Hypothetically, the state budget could pivot into crisis response, but that option is not real. State-level budgets essentially pay for three things: education and health, the two sectors most badly in need of support because of this crisis, and law enforcement.
Holes like this are far easier to dig than to exit. In North Carolina right now, the bond market is one part of the way out.
Notwithstanding Moody’s comment, the state retains our AAA credit rating and commensurately low borrowing costs because of generations of prudence from Treasurers Harlan Boyles, Richard Moore, and Janet Cowell. Infrastructure funding — schools and hospitals, foremost, but also next-generation clean transportation — can and should come through bonds, and that will free up faster fiscal capacity to begin responding in earnest to the COVID crisis.

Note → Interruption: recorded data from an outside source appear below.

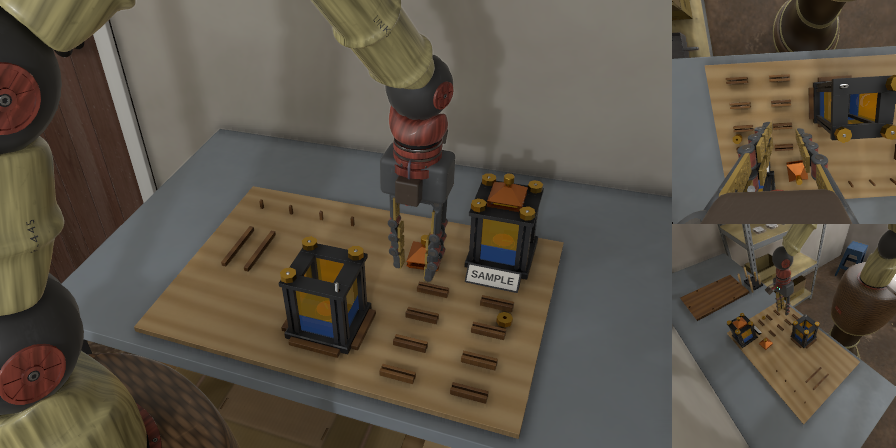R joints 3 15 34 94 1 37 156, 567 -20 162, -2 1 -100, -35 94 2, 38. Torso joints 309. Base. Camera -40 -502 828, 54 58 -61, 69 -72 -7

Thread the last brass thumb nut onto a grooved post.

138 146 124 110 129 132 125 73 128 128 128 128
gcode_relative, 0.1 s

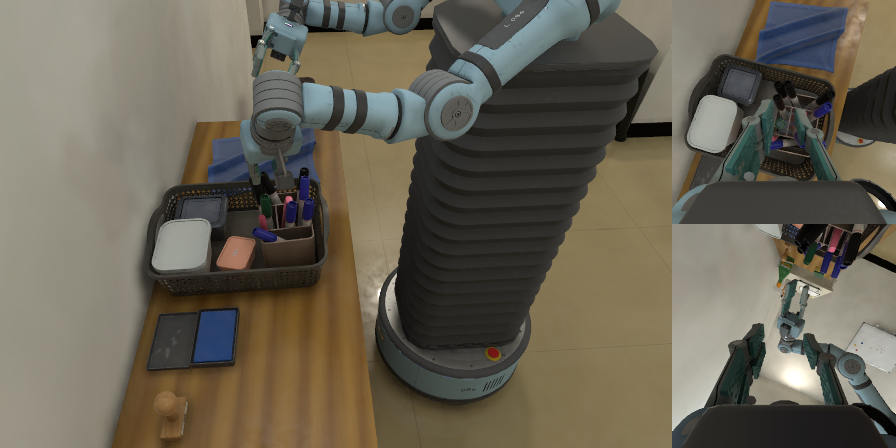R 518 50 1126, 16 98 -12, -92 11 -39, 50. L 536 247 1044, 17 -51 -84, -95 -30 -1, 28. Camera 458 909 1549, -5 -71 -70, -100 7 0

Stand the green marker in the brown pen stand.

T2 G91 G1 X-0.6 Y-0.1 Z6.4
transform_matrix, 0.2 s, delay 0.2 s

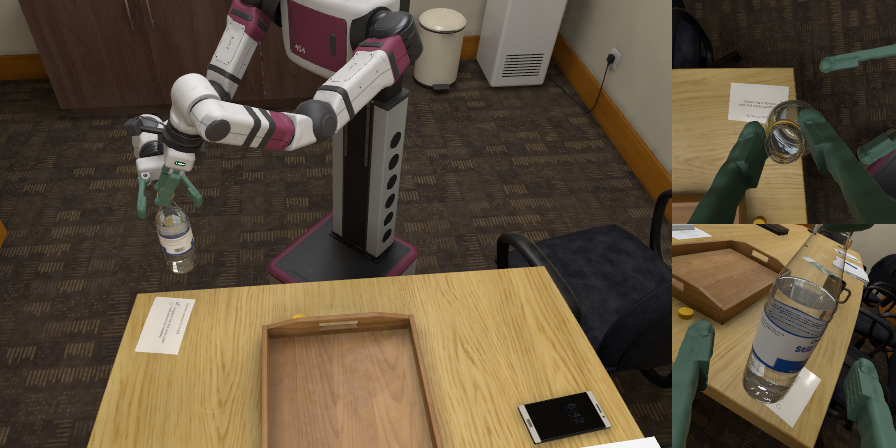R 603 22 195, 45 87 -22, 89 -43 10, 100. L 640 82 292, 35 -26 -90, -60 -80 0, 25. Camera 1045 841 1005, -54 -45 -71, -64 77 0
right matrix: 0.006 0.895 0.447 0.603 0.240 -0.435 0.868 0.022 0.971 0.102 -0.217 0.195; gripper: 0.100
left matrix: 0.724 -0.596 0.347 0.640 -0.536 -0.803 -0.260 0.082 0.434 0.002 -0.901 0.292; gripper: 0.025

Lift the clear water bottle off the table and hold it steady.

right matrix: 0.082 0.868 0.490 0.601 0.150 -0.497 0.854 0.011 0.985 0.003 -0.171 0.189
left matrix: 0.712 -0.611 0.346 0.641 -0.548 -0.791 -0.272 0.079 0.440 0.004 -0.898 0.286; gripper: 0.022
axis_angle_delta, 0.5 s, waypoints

Ultimately, what this buys is time. Interest payments have their own crowding-out effect on the state budget, but at a level and a pace smooth enough that the state can work at the same time on restoring its constitutional authority to respond when crises arise.
Crises are costly — in dollars and also in lives and livelihoods. Bills eventually come due. Constitutional caps are not going to absolve North Carolina of these facts. Outsized mortality in our rural communities that have hemorrhaged health services, in part because Medicaid expansion never happened here, will push those municipalities even closer to the financial brink. Workers will drop out of the labor force with the ending of their unemployment benefits, which remain halved at the state level relative to the 2008-09 crisis, and it will show up in lower revenue and higher safety-net benefits. Children will face compounding trauma because we did not rise to the challenge of educating them in these circumstances.
Vaccines that are starting to ship right now mark the beginning of the end of the coronavirus crisis. It’s true end will be when we repeal this Constitutional amendment and restore our crisis resilience.